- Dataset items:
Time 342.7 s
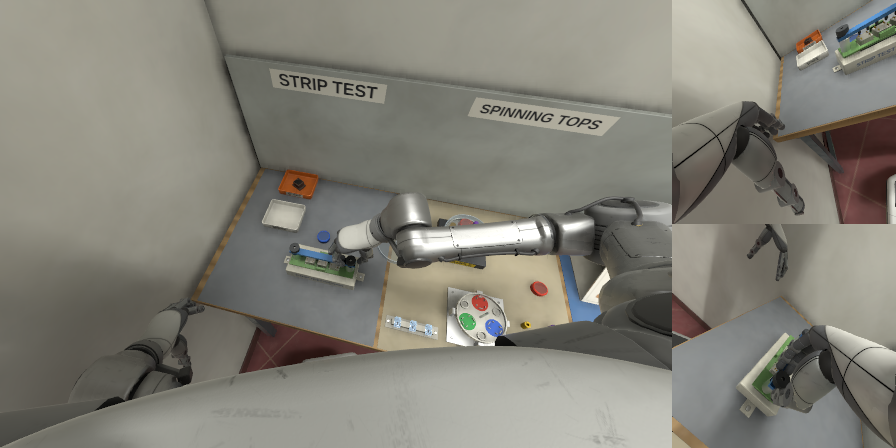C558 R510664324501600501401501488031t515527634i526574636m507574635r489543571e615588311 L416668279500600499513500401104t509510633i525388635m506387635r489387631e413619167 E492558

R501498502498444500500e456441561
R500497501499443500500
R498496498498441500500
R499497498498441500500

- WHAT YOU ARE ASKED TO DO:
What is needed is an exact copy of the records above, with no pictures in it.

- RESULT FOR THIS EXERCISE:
Time 342.7 s
C558 R510664324501600501401501488031t515527634i526574636m507574635r489543571e615588311 L416668279500600499513500401104t509510633i525388635m506387635r489387631e413619167 E492558

R501498502498444500500e456441561
R500497501499443500500
R498496498498441500500
R499497498498441500500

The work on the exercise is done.